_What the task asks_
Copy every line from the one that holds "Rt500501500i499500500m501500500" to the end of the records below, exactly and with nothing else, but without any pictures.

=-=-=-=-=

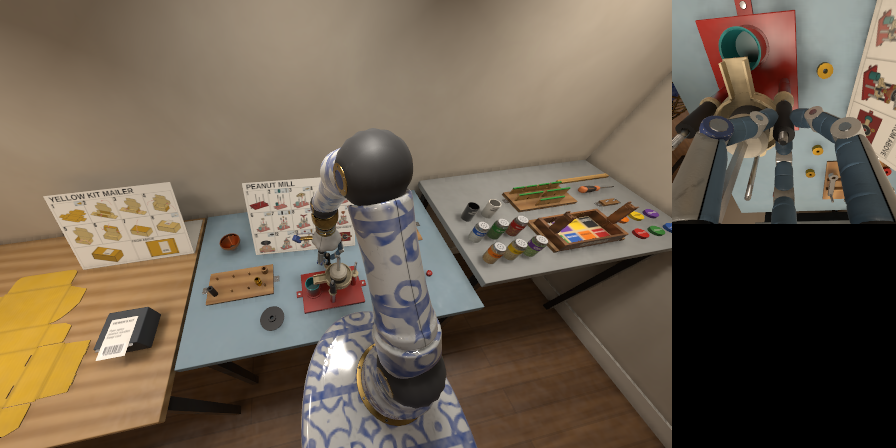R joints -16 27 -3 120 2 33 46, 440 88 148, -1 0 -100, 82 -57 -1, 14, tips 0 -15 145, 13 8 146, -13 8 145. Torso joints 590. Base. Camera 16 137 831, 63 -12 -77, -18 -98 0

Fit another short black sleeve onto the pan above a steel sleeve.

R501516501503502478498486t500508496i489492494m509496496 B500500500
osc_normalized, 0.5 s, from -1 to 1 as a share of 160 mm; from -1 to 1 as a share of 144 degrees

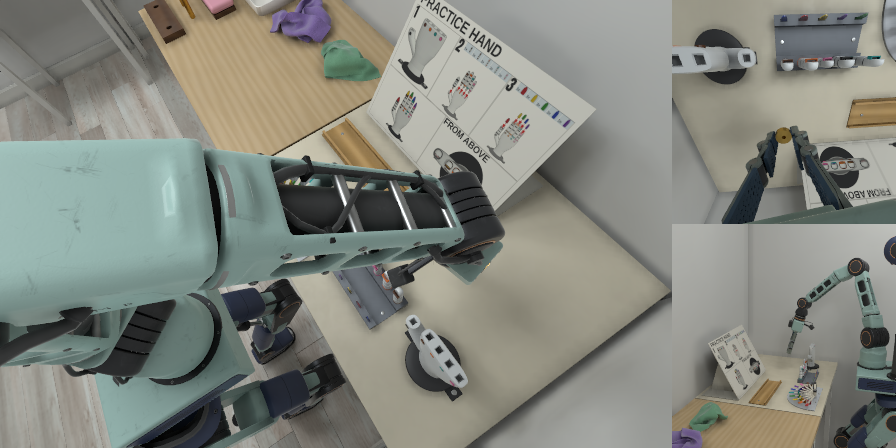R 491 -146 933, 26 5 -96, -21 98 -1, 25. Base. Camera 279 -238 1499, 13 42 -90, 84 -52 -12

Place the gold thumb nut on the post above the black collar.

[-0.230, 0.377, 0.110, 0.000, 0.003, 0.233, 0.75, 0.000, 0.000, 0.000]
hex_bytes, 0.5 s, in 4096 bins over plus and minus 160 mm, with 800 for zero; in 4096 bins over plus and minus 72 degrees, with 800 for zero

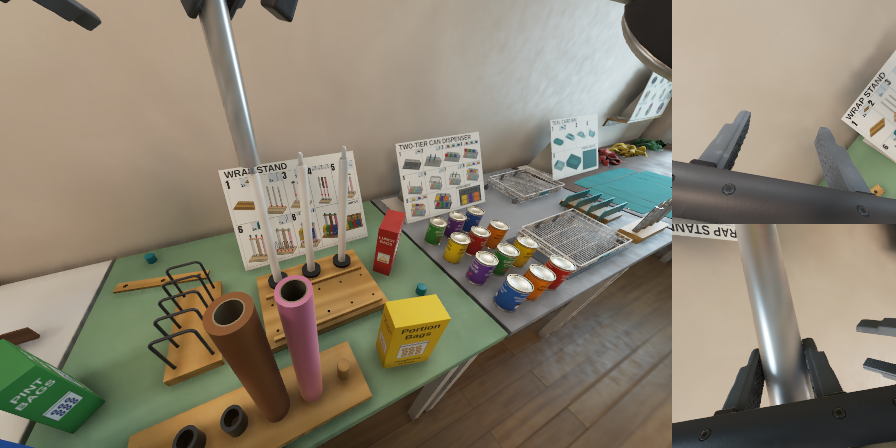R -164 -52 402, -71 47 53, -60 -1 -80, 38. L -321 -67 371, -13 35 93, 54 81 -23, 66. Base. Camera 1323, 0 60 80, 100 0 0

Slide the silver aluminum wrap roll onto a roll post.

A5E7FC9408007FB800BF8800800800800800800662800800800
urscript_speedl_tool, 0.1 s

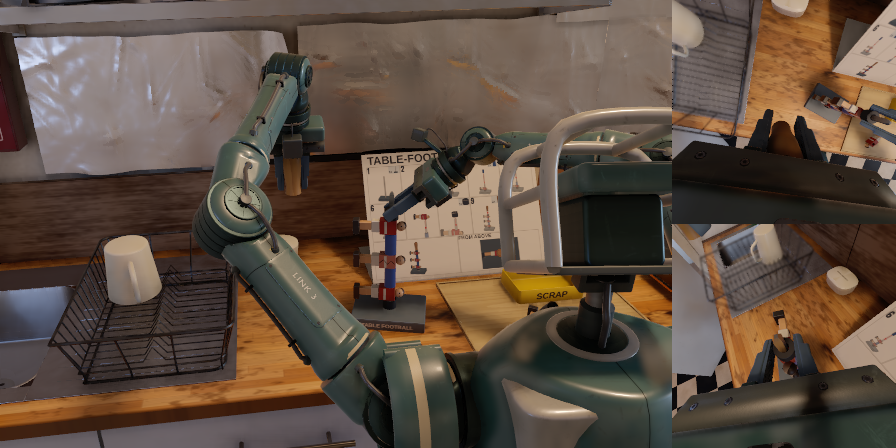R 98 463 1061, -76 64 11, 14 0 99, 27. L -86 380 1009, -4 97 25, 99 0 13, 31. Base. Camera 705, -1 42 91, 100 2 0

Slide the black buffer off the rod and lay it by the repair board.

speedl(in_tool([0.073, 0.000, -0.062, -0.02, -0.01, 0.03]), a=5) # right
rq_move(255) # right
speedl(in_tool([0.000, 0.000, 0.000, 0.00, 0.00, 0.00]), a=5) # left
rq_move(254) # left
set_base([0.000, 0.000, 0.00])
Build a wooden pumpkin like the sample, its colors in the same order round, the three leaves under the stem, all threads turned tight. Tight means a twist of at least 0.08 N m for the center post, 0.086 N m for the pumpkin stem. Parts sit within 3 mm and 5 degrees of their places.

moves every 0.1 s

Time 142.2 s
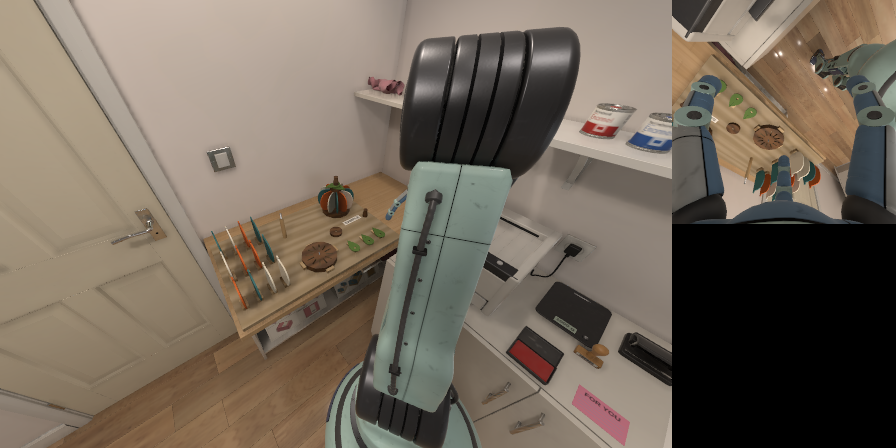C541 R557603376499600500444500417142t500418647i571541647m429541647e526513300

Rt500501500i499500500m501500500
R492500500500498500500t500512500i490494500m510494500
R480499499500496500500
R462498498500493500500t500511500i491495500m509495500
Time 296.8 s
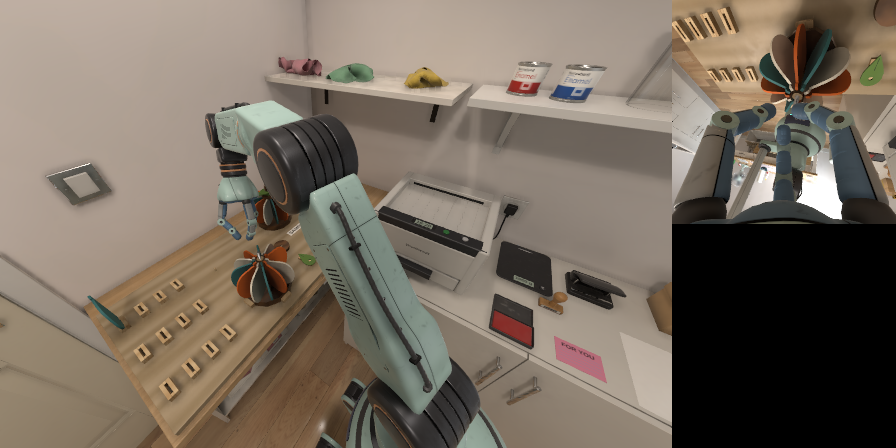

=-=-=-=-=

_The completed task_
Rt500501500i499500500m501500500
R492500500500498500500t500512500i490494500m510494500
R480499499500496500500
R462498498500493500500t500511500i491495500m509495500
Time 296.8 s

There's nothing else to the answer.